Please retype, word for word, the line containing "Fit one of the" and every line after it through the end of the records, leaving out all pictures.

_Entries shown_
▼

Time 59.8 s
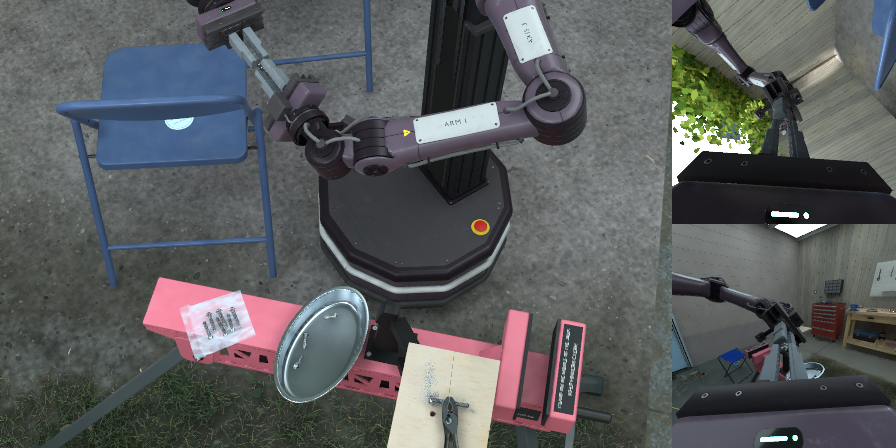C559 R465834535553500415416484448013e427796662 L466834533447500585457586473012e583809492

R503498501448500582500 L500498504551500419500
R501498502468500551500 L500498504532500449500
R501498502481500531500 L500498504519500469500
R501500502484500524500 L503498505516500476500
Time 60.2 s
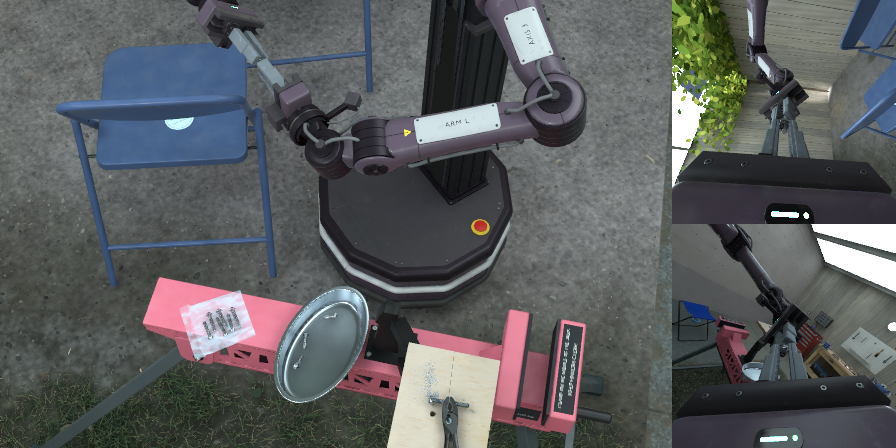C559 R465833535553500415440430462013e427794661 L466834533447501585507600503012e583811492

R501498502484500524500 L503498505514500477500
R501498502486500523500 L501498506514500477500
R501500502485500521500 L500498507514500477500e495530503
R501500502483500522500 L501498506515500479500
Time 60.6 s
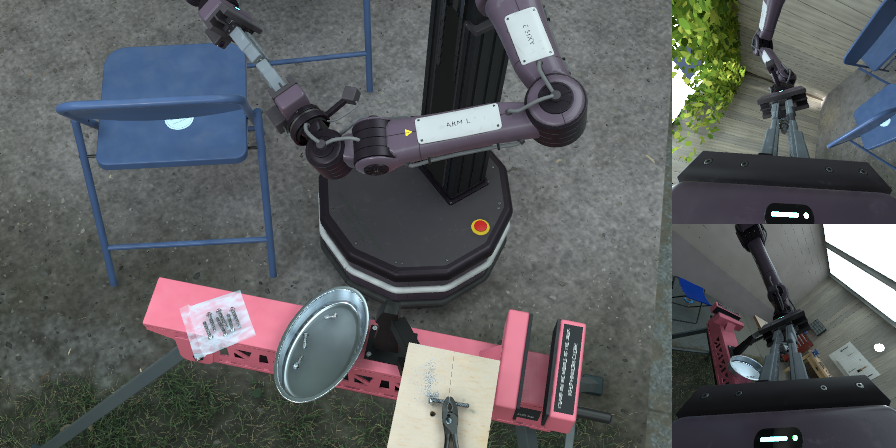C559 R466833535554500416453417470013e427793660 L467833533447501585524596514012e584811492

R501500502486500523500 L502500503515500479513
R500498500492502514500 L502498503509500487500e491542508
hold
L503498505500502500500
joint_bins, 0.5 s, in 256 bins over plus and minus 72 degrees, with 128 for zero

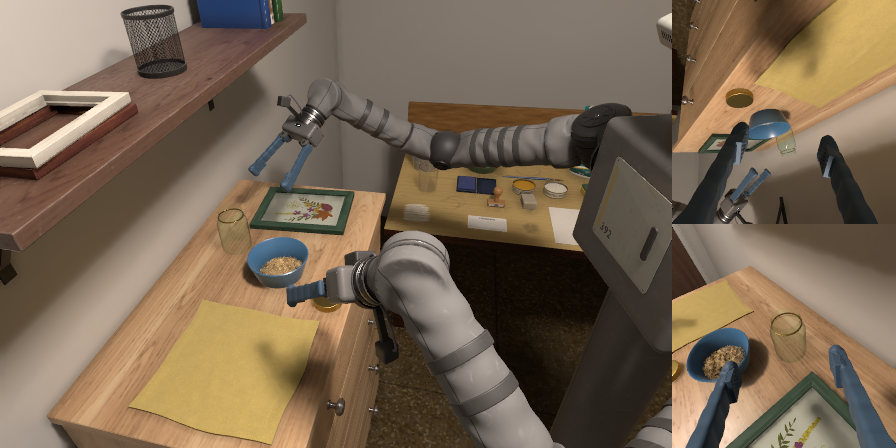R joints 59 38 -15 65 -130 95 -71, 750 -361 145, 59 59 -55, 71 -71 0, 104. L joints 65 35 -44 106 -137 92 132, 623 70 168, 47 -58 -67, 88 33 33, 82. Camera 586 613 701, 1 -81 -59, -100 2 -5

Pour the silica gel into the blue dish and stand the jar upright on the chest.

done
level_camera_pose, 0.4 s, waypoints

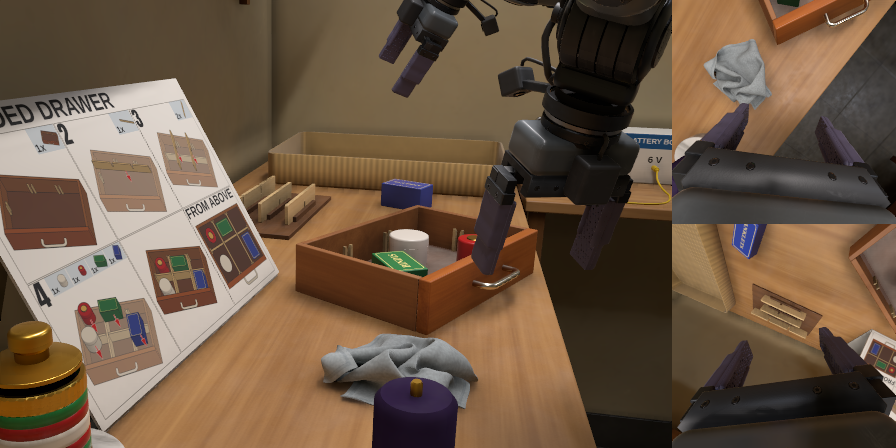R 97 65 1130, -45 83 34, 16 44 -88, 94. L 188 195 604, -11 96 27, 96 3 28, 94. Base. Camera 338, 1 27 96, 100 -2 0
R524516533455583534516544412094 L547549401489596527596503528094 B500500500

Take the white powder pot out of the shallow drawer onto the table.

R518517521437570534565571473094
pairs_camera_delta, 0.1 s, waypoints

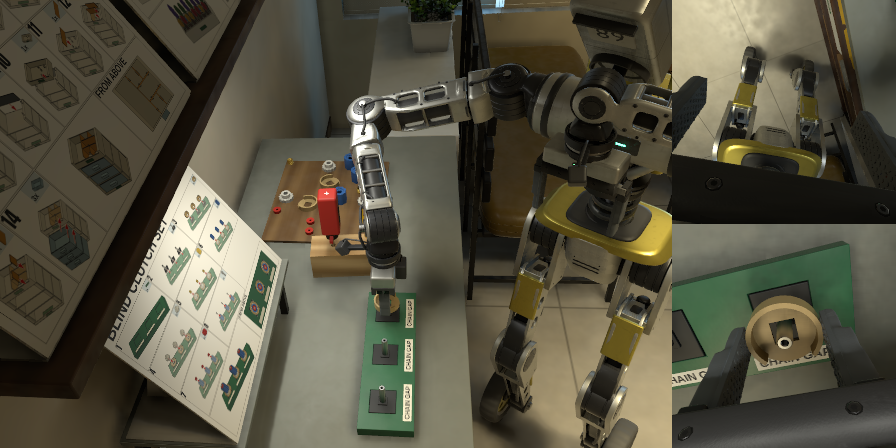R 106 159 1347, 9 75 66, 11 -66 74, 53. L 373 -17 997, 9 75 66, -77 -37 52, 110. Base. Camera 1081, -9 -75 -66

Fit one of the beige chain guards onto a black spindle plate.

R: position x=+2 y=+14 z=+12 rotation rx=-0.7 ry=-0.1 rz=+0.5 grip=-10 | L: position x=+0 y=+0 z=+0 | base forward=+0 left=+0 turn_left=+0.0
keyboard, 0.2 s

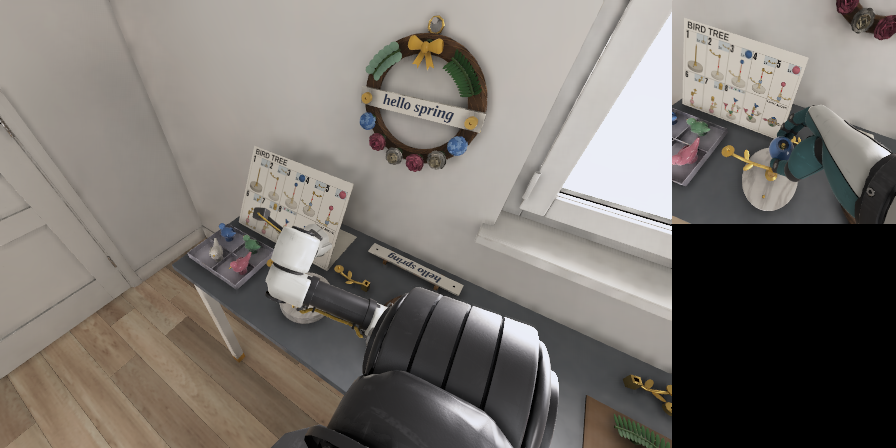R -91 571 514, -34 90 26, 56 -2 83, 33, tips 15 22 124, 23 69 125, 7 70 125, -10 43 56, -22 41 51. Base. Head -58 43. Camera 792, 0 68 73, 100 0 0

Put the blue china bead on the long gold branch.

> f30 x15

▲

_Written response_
Fit one of the beige chain guards onto a black spindle plate.

R: position x=+2 y=+14 z=+12 rotation rx=-0.7 ry=-0.1 rz=+0.5 grip=-10 | L: position x=+0 y=+0 z=+0 | base forward=+0 left=+0 turn_left=+0.0
keyboard, 0.2 s

R -91 571 514, -34 90 26, 56 -2 83, 33, tips 15 22 124, 23 69 125, 7 70 125, -10 43 56, -22 41 51. Base. Head -58 43. Camera 792, 0 68 73, 100 0 0

Put the blue china bead on the long gold branch.

> f30 x15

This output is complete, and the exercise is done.